Le rôle des chromosomes sexuels
L’une des principales hypothèses avancées par les chercheurs est celle du sexe hétérogamétique. Chez les mammifères, les mâles possèdent deux chromosomes différents (X et Y), tandis que les femelles ont deux chromosomes X. Or, cette double copie offrirait une sorte de protection : en cas de mutation délétère sur un chromosome, le second peut compenser. Ce filet de sécurité augmenterait la longévité des femelles.
Chez les oiseaux, c’est l’inverse : ce sont les femelles qui possèdent deux chromosomes différents (Z et W), tandis que les mâles disposent de deux Z identiques. Dans ce cas, l’avantage bascule vers les mâles, qui bénéficient d’une plus grande stabilité génétique.
Cependant, cette explication génétique ne suffit pas. Les chercheurs ont constaté de nombreuses exceptions. Certaines espèces d’oiseaux de proie, par exemple, voient les femelles vivre plus longtemps que les mâles malgré leur statut de sexe hétérogamétique. Cela signifie qu’au-delà de la génétique, d’autres facteurs – écologiques, comportementaux et reproductifs – influencent fortement la longévité des sexes.

La reproduction comme clé de l’énigme
La biologie évolutive offre une autre piste : les stratégies de reproduction. Chez les mammifères, les mâles sont souvent soumis à une compétition intense pour accéder aux femelles. Cela se traduit par des comportements risqués, un stress élevé et le développement de caractéristiques coûteuses pour l’organisme, comme une grande taille ou des armes naturelles. Résultat : leur espérance de vie est réduite.
À l’inverse, les femelles investissent massivement dans la gestation, l’allaitement et l’éducation des petits. Vivre plus longtemps leur confère un avantage évolutif : elles peuvent protéger leur progéniture jusqu’à l’âge où celle-ci devient autonome, garantissant ainsi la survie de leurs gènes. Chez certaines espèces de primates, cet effet est particulièrement marqué.
Du côté des oiseaux, les rôles sont souvent différents. De nombreuses espèces sont monogames et partagent la charge parentale.
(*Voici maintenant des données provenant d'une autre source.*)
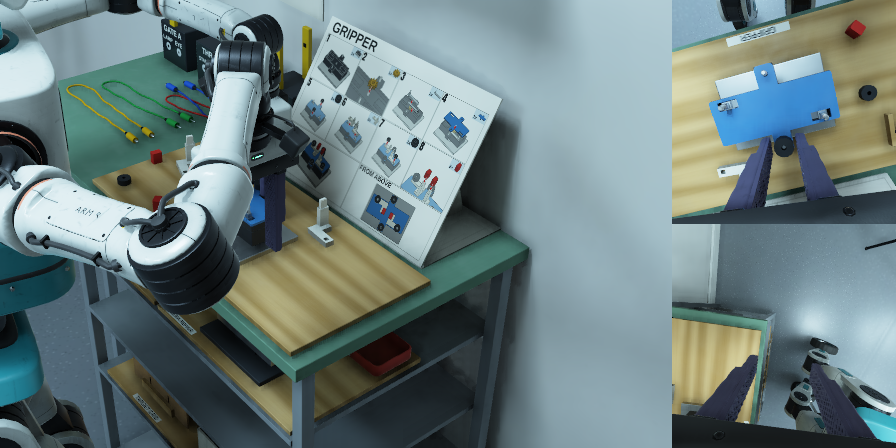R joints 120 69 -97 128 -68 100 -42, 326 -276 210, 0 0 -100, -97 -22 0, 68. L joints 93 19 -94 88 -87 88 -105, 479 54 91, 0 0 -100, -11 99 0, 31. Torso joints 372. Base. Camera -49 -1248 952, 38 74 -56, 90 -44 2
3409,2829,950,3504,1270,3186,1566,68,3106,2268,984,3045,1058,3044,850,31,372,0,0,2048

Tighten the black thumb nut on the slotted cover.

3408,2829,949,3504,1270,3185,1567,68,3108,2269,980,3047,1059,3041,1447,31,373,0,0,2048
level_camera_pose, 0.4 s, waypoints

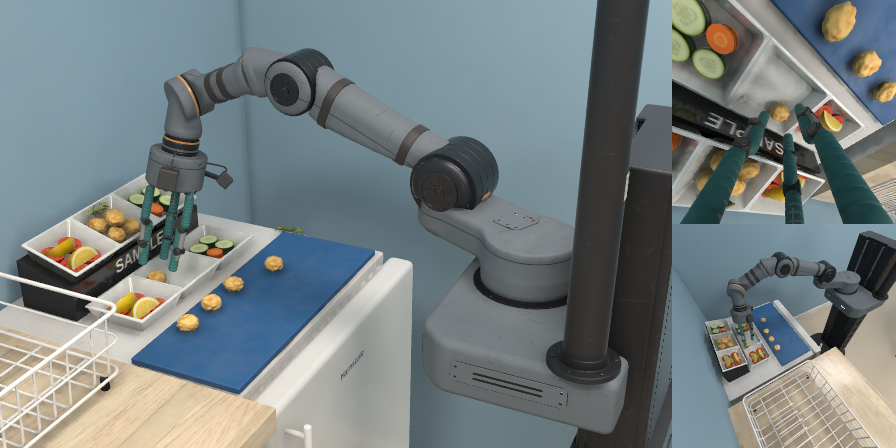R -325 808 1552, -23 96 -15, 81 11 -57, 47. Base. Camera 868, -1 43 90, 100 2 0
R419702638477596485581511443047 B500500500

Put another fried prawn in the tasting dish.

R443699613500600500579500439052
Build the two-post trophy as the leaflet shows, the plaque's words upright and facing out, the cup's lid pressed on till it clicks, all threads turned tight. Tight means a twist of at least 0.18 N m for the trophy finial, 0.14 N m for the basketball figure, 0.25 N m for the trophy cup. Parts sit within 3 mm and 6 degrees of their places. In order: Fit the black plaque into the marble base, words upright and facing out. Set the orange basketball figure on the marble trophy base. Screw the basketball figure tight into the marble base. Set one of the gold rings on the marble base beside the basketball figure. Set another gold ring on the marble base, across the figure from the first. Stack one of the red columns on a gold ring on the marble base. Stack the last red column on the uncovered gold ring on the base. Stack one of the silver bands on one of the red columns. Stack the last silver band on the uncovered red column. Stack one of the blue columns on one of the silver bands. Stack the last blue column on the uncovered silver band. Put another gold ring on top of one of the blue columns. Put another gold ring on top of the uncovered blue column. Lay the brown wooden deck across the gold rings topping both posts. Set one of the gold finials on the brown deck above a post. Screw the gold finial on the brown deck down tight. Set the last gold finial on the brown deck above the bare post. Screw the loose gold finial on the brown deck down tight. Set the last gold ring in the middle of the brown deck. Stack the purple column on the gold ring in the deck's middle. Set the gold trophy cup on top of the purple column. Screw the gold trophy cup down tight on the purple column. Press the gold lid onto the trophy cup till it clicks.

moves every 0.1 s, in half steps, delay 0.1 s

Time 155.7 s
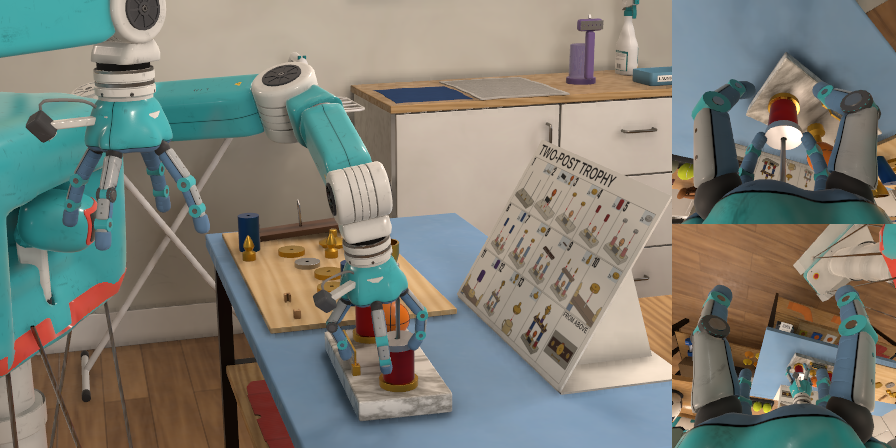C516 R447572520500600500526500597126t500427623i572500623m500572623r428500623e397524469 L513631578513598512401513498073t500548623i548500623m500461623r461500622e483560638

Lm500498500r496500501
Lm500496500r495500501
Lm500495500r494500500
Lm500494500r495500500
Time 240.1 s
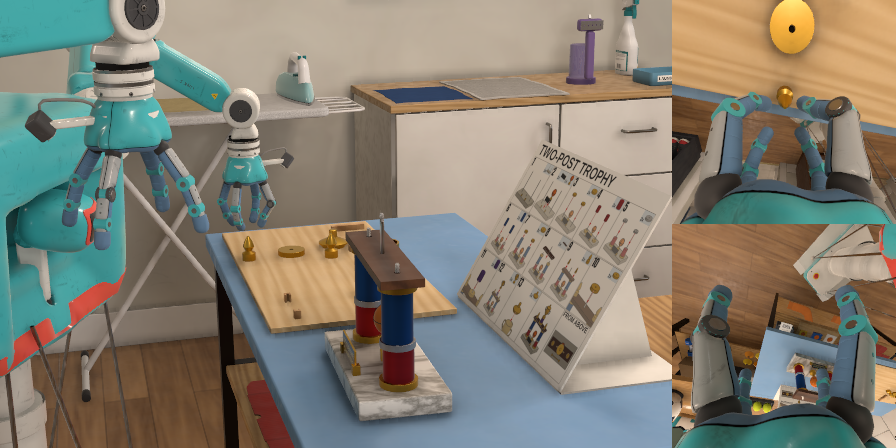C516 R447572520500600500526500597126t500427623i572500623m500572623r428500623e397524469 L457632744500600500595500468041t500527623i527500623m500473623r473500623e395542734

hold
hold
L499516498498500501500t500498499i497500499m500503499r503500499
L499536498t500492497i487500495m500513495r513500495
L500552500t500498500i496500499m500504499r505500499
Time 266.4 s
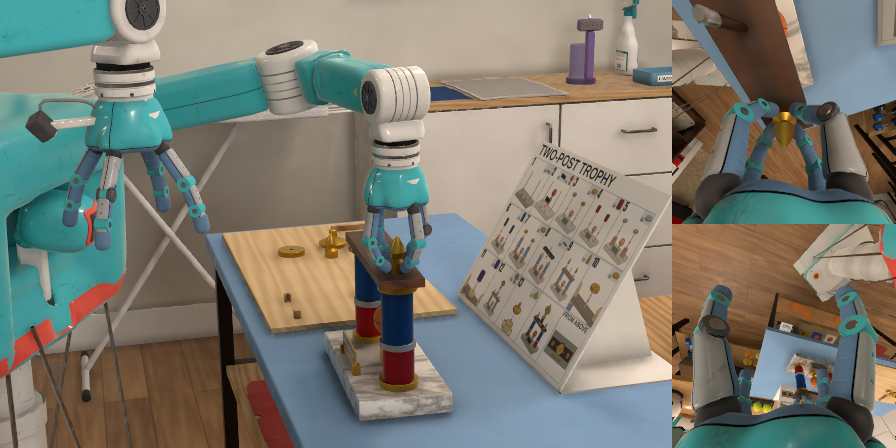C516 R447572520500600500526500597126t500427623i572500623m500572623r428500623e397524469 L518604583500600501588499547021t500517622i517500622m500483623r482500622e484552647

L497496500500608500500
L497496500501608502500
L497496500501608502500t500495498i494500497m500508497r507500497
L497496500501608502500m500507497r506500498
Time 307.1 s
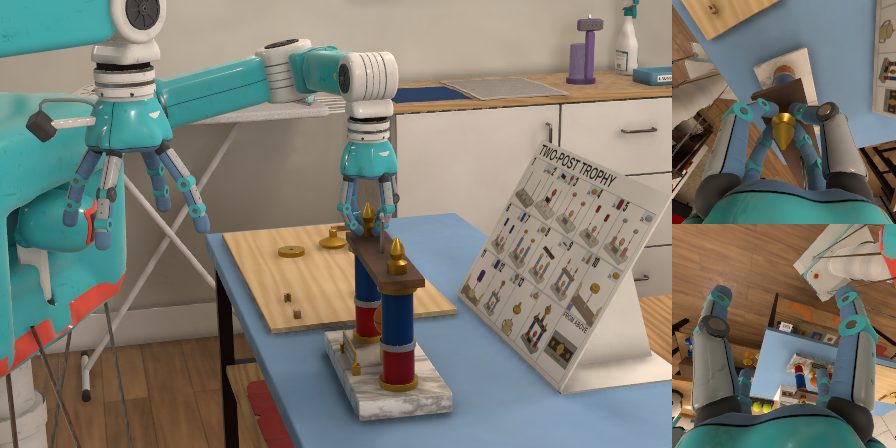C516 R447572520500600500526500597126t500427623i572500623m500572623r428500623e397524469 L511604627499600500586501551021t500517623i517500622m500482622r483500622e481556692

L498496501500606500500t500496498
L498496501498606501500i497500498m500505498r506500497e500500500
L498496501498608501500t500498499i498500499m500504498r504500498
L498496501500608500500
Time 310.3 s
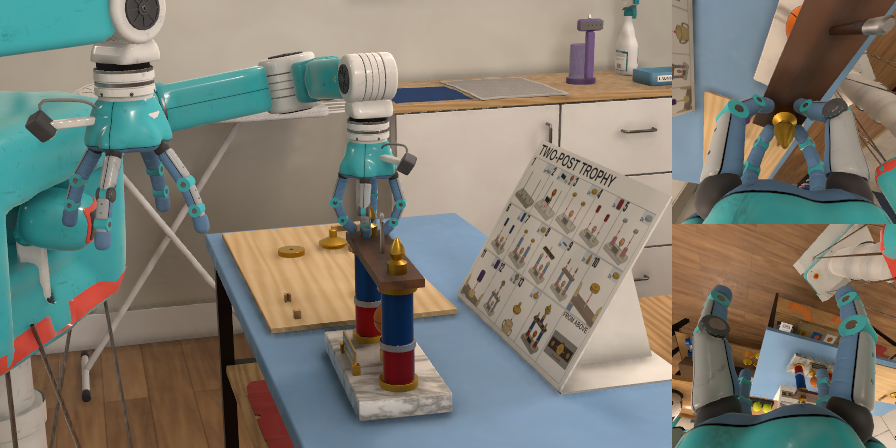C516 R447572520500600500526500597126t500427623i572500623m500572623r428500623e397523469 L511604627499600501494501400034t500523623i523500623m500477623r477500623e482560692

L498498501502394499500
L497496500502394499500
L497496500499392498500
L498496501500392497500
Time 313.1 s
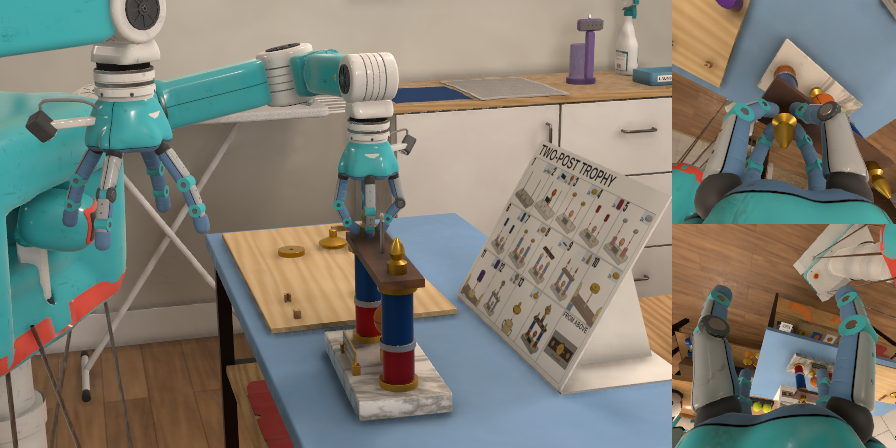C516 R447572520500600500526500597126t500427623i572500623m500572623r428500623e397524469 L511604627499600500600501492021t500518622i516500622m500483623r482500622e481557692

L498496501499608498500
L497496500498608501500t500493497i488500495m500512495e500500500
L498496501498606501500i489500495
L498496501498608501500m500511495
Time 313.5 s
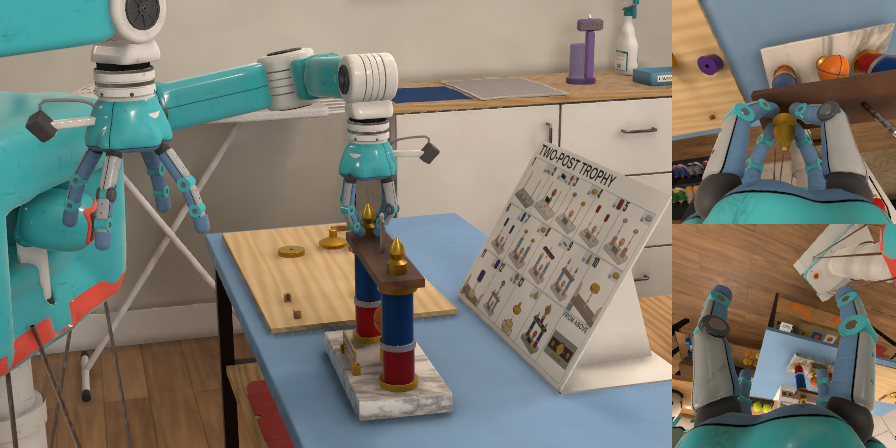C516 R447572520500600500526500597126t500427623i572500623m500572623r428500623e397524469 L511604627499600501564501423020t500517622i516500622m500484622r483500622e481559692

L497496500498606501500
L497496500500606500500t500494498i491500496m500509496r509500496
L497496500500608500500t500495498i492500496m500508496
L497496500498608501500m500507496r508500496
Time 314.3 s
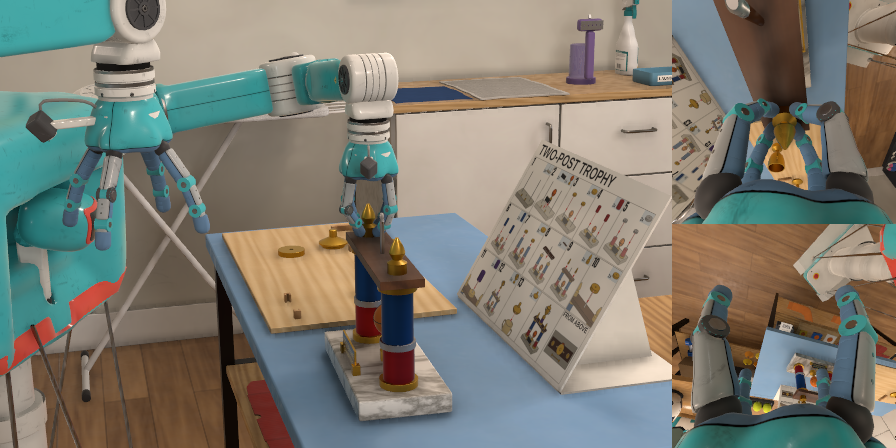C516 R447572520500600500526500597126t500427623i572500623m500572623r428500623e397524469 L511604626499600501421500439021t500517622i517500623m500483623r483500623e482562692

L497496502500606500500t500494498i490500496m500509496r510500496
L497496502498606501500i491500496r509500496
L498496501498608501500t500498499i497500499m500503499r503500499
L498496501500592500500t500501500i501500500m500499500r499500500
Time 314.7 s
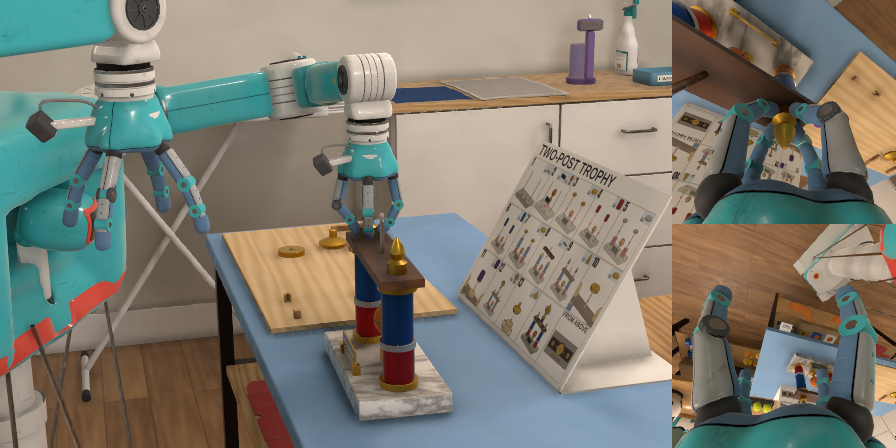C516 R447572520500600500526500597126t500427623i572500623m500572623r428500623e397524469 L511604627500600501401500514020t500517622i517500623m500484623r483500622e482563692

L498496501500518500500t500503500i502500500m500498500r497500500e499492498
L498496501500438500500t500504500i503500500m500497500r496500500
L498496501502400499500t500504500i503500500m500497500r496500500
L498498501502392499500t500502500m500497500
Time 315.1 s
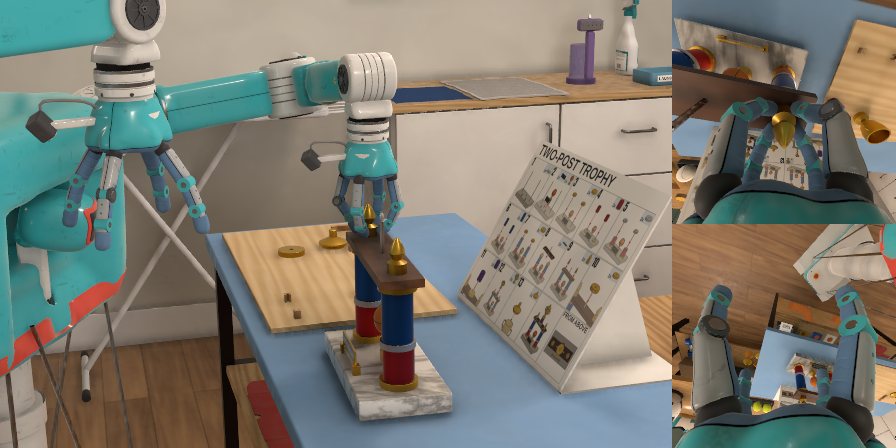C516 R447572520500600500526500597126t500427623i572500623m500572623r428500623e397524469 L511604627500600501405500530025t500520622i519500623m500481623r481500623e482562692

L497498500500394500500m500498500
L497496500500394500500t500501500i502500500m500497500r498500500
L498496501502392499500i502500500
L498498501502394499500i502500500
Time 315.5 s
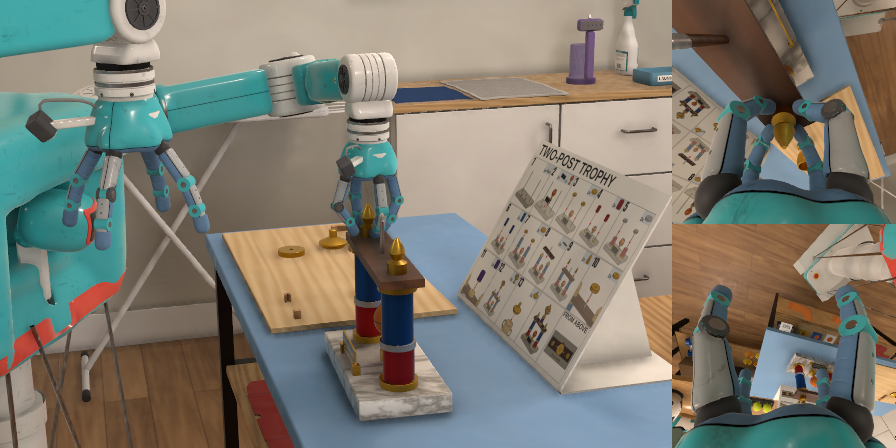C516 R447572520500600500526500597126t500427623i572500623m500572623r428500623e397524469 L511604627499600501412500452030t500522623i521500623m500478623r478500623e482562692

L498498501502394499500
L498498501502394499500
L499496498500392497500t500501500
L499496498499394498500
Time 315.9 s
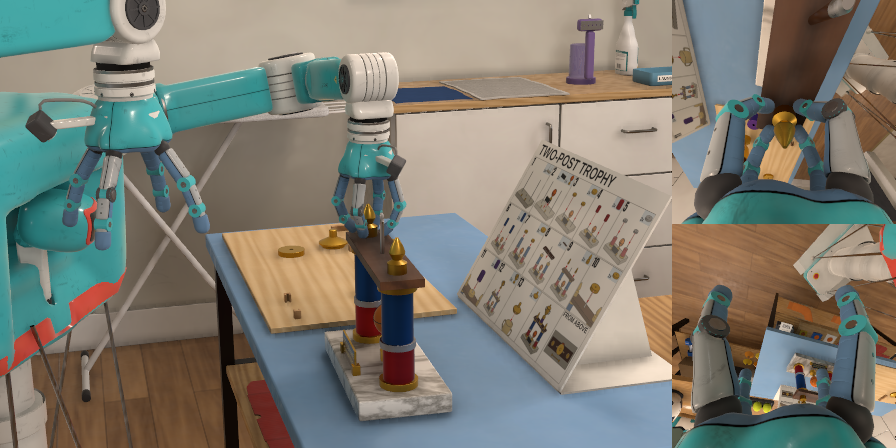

Les mâles ne s’épuisent pas dans des combats permanents et consacrent davantage d’énergie aux soins, ce qui contribue à leur longévité supérieure. L’étude souligne donc que la reproduction n’est pas seulement une question de descendance immédiate : elle façonne aussi, sur le long terme, les trajectoires de vie des sexes.
Un héritage évolutif qui nous concerne tous
Les auteurs de l’étude insistent : même dans des conditions de captivité, où les animaux sont protégés des aléas extérieurs, l’écart entre sexes persiste. Autrement dit, cette différence de longévité n’est pas un simple produit de l’environnement, mais bien un trait profondément enraciné dans l’histoire de l’évolution.
Chez l’être humain, les progrès médicaux et l’amélioration des conditions de vie ont réduit certains écarts, mais sans jamais les effacer. Les femmes continuent à vivre plus longtemps que les hommes dans presque toutes les sociétés contemporaines. Selon les chercheurs, il s’agit probablement d’un vestige de notre passé évolutif, partagé avec d’autres primates comme les chimpanzés et les gorilles, où l’avantage féminin en termes d’espérance de vie est déjà visible.
Ces découvertes ne livrent pas une réponse unique, mais elles dessinent un tableau plus complet : la longévité des sexes est le produit d’une interaction entre la génétique, la compétition sexuelle, le rôle parental et l’histoire évolutive. En comprenant mieux ces mécanismes, les scientifiques espèrent un jour expliquer pourquoi, malgré tous les progrès de la médecine, les femmes continuent de vivre plus longtemps que les hommes.